Uncensored, open and honest.  I have begun to type this post many times.  I am concerned about the tone that it will cary and portray into the future.  I would like it to read as unyielding optimism.  For now, I have decided to be in this moment and explain the uncensored, complicated version of where we are.

It has been one week since we came home from the hospital.  Hayden has had a few good days in a row.  I feel that while making that claim, I am walking on egg shells.  We have had many starts and restarts to a frustrating recovery. We continue to pray and hang onto hope and draw nearer to our Faith.  The heart-aching part is trying to find peace knowing that there is no "cure" to Spina Bifida.  This is a journey that is teaching us all along the way each and every day.  We believe God has a plan for Hayden's life and a divine purpose.

As educated as I have tried to be on complex medical matters, I can never learn enough.  The tests and surgeries have produced little answers, but Hayden's charm and determination is beginning to resurface which feels like the beginnings of recovery.  For those of my family and friends who are not religious, I have tried to address everything in an analytical manner and researched, read, called and spoke with every professional and publication within my reach.  For my friends and family of faith, it is my faith that leads me in the direction that I should go James 2:14-26.  It is during the quite times that I feel inspiration on where to go next.

Coming Home:

Getting released from the hospital was a complete struggle.  It took us a full day to go home.  We began bright and early cleaning the Ronald McDonald house where we stayed only to spend the rest of the day waiting for the all clear to go.  After Scott had made it to the airport to pick up my sister Julia, Garrett had developed a fever of 102.  I had to leave the hospital to take him to the pediatrician.  He was  diagnosed with a respiratory virus and I had to keep him clear of Hayden when we got home late in the evening.

The first three days that we got home are a bit of a blur with little sleep due to a sick baby and recovering toddler. Here is what the button looks like without invading Hayden's privacy.

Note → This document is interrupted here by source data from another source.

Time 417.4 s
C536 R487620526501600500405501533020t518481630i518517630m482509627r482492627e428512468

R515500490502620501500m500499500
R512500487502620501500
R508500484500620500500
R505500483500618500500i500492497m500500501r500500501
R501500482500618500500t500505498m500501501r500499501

Thanks to good friends, the help of a nurse (Dana), and the assistance of two sisters (Melyssa & Julia), we managed through the week and even went on a date.  Similar to the poems Footprints in the Sand, when I was suffering from anguish, sorrow, and defeat there were many footprints in the sand carrying our family and making our burden lighter.

This is what we got to come home to after an exhausting stay at the hospital.  Thanks to the Davies family!

Having 8 people in our apartment might be a housing or fire code violation of some sort, but we did it.  Hayden has made it one week at home and even made it out of the apartment two times.  His energy is slowly returning and he is looking more like himself.  This was his first outing going to the opening weekend movie premier of "Planes".

The tough news:

Last Wednesday we had a follow up with the neurosurgeon to go over the test results.  The results of the tests (MRI, Somatosensory Evoked Response & Brainstem Auditory) produced no notable findings.  This is good and bad.  The MRI did not show any more fluid in his syrinx and did not show blockage in his Chairi brain malformation.  That just means that the fluid in the brain and the spine is not pinched.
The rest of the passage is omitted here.